Vor 100 Jahren, am 2. August 1924, wurde James Baldwin in Harlem, New York, geboren. Seine literarischen Werke umkreisten die Themen Rassismus und Homosexualität. In unüberbietbarer Schärfe und Klarheit hat er gezeigt, wie stark die amerikanische Kultur und der Lebensstil bis heute auf rassistischen Klischees beruhen.
James Baldwin wuchs in einem Ghetto in Harlem auf, und seine Familienverhältnisse waren prekär. In jungen Jahren trat er in einer Pfingstgemeinde als Prediger hervor, wandte sich aber Anfang der 1940er Jahre von den Ghettokirchen ab. Er sah in ihnen nur eine Maske für «den Hass, Selbsthass und die Verzweiflung».
Nach dem Ende seiner Schulausbildung schlug James Baldwin den Weg als Schriftsteller ein. Anfängliche Erfolge ermutigten ihn, dann aber kamen Misserfolge und vor allem der Bruch mit seinem geistigen Ziehvater Richard Wright. Dieser Bruch hinderte ihn aber nicht daran, 1948 dessen Spuren nach Paris zu folgen. Anders als Wright allerdings, der den Weg in die Kreise der Existenzialisten um Sartre fand, lebte Baldwin abseits in bitterster Armut unter Afro-Franzosen, Arbeitslosen und Clochards.
1953 gelang ihm mit seinem Erstlingsroman «Go tell it on the mountain» der erste literarische Erfolg, dem bald darauf mit «Giovanni’s Room» der Durchbruch folgte. Von seinen literarischen Vorgängern setzte sich Baldwin insofern scharf ab, als er seine Romane ausdrücklich nicht als Protestliteratur gesehen haben wollte.
Zeitweilig kehrte Baldwin wieder in die USA zurück. Nach den tödlichen Anschlägen auf Malcolm X am 21. Februar 1965 und auf Martin Luther King am 4. April 1968 sah er sich genötigt, wieder zurück nach Frankreich zu gehen. Dieser Entschluss dürfte auch durch eine Enttäuschung mit Hollywood bestärkt worden sein. Dort wurde sein Drehbuch für einen Film über Malcom X abgelehnt. Dies zeigte ihm, dass ein kultureller Dialog «nicht mehr möglich und der amerikanische Traum ausgeträumt ist».

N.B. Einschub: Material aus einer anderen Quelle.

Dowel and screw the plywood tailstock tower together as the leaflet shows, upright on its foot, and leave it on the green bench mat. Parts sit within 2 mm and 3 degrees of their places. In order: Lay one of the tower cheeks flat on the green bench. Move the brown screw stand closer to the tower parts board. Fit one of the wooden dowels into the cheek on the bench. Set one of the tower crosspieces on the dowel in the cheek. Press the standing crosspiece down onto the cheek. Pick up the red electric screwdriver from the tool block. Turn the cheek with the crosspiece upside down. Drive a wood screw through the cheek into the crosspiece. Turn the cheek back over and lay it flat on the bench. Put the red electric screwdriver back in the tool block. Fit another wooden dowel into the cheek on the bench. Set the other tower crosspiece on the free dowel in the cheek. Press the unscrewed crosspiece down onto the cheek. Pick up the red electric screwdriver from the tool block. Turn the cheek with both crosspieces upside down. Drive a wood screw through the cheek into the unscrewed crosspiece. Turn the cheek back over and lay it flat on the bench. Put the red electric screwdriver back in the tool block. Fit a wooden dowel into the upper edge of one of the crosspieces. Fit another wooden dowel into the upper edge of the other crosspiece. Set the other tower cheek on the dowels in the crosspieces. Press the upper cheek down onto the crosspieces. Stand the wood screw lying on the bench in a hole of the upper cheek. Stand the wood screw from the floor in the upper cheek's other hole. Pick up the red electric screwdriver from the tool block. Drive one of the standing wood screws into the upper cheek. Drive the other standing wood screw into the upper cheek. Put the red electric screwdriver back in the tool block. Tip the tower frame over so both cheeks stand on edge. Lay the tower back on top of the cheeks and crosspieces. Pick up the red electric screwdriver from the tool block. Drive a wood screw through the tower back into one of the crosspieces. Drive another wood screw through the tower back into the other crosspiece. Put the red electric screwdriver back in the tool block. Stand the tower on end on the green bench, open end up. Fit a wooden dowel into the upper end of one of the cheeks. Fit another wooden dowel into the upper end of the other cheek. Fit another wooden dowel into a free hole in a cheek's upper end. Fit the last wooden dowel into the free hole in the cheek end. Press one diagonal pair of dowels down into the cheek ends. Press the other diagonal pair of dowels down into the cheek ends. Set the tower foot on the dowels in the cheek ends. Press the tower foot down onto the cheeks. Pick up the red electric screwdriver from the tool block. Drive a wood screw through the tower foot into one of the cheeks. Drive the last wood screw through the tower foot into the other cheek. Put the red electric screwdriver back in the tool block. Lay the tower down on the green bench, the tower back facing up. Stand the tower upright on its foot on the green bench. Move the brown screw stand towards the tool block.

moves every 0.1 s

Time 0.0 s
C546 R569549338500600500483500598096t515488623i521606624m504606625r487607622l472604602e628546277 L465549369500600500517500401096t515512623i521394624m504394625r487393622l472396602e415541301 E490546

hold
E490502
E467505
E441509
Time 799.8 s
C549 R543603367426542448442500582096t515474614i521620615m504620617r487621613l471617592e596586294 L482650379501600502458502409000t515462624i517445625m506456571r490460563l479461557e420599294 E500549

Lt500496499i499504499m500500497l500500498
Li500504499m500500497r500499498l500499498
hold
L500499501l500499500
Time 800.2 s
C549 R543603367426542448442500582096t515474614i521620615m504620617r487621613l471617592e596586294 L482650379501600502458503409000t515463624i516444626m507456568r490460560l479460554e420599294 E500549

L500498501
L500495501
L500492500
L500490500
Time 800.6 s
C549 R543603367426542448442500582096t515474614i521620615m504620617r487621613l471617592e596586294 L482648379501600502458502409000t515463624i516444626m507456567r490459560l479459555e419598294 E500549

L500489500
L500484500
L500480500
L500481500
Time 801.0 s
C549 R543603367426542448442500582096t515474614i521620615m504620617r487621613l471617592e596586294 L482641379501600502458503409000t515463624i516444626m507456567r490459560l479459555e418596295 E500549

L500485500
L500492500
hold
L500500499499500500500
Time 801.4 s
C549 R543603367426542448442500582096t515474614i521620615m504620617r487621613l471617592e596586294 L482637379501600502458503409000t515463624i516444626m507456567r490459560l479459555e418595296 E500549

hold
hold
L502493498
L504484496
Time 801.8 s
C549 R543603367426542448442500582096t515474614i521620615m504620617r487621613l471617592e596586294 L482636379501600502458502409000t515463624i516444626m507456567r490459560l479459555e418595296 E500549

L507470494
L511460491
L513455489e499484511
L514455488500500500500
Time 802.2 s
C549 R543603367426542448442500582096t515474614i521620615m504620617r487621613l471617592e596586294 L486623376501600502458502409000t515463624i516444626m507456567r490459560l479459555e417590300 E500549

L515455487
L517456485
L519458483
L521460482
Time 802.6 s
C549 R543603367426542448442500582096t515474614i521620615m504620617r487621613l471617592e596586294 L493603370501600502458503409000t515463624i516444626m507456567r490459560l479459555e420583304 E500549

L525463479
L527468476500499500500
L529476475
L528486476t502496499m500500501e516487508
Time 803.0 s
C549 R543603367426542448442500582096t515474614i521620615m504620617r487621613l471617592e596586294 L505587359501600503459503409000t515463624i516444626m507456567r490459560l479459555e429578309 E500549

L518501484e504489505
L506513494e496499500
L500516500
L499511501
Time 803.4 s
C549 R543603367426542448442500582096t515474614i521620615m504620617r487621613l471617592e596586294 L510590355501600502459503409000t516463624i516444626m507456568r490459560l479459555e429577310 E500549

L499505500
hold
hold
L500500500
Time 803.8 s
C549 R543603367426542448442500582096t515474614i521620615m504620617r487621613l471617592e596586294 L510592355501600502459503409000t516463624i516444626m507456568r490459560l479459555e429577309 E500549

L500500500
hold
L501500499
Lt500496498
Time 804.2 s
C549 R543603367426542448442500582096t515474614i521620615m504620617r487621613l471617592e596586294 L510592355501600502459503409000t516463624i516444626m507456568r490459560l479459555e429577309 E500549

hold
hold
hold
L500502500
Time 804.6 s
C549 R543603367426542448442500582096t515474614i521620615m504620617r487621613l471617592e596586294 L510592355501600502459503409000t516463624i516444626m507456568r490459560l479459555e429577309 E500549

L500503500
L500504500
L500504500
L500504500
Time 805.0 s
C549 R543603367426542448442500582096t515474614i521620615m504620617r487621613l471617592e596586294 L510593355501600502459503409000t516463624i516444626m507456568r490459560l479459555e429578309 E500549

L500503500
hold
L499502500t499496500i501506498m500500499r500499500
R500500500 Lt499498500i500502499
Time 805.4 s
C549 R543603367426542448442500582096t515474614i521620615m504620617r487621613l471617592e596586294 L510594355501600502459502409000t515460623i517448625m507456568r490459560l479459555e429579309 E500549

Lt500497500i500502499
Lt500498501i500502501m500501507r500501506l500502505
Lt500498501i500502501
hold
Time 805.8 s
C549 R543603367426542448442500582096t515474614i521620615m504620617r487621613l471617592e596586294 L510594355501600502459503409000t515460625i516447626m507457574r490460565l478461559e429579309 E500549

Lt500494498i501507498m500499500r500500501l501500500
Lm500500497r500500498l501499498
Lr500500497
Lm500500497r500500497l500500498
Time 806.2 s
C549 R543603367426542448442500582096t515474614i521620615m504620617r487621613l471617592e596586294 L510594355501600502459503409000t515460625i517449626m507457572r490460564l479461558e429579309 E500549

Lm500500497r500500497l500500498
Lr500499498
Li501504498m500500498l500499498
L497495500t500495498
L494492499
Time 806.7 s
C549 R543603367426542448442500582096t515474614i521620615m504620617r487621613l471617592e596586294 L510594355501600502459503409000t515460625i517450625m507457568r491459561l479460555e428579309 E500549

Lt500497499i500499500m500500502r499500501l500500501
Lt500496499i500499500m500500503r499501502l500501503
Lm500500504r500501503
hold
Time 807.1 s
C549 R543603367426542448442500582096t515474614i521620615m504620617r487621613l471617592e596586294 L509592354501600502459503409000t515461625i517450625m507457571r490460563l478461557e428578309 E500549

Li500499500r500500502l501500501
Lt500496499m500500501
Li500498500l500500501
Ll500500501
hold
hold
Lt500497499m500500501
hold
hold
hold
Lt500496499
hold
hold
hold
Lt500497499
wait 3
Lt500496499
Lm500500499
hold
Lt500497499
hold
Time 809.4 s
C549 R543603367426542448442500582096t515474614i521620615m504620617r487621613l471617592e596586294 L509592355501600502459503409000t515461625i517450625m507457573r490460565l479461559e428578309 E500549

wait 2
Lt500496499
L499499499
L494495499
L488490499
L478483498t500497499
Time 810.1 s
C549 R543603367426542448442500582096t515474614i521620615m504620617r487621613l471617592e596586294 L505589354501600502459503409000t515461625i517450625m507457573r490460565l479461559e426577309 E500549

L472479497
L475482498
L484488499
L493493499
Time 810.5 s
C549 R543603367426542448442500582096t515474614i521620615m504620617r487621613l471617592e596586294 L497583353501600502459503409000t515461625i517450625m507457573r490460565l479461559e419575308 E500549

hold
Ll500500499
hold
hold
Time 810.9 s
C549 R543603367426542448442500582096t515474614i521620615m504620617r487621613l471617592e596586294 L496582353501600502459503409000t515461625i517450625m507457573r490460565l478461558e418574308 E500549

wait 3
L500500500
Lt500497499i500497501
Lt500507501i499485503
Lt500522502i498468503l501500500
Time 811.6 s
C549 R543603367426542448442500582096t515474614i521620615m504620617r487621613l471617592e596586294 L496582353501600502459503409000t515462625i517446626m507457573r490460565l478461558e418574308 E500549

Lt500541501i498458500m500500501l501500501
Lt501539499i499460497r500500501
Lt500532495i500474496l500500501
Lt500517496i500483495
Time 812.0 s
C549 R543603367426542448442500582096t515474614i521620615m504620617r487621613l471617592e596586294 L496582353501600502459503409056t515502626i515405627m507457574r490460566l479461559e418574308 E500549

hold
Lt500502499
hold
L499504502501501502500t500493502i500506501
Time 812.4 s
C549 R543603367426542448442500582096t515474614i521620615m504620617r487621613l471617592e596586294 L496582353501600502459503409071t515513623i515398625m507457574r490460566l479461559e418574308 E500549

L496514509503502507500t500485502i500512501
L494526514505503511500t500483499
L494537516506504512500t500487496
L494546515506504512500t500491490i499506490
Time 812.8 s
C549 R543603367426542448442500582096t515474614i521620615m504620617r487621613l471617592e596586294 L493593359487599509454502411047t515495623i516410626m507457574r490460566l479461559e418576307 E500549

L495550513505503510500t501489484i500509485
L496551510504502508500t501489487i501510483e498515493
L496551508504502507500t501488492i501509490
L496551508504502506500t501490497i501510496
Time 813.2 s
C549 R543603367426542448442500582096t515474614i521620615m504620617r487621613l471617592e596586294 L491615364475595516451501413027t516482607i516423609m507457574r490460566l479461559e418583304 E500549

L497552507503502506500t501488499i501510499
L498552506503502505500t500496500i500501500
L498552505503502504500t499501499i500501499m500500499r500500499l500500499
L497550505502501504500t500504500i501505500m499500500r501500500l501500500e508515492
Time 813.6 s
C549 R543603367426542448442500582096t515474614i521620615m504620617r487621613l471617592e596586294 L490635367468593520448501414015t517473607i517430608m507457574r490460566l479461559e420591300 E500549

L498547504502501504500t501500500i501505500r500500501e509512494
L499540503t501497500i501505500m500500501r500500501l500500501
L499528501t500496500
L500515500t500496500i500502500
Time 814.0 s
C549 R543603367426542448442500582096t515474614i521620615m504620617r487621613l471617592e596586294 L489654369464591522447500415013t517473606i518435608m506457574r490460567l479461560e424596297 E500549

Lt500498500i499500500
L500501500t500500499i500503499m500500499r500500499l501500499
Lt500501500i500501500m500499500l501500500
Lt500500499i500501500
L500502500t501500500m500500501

Im Jahr 2017 erschien ein Dokumentarfilm über James Baldwin unter dem Titel «I Am Not Your Negro». Dieser Dokumentarfilm von Raoul Peck beruht auf einem unvollendeten Manuskript Baldwins: «Remember This House». Für den heutigen Zuschauer ist daran frappierend, mit welcher Genauigkeit James Baldwin rassistische Klischees im amerikanischen Film, in der Werbung bis hin zum «American Way of Life» aufspürt. Rassismus bezieht sich bei ihm nicht nur auf die verschleppten afrikanischen Sklaven, sondern auch auf die sogenannten Indianer, die unendlich viel Stoff für die Western boten. «Helden» wie John Wayne konnten nur vor dieser Folie so hell erstrahlen. Aber auch die Ideale des Häuschens mit fein säuberlich eingezäuntem Garten, einer absolut funktionalen Küche einschliesslich einer tadellosen Hausfrau beruhen auf einer Kultur, die die eigene Gewaltgeschichte verdrängt und im Kitsch endet.
James Baldwin starb am 1. Dezember 1987 im Alter von 63 Jahren in Saint-Paul-de-Vence. Das Foto entstand im Februar 1985.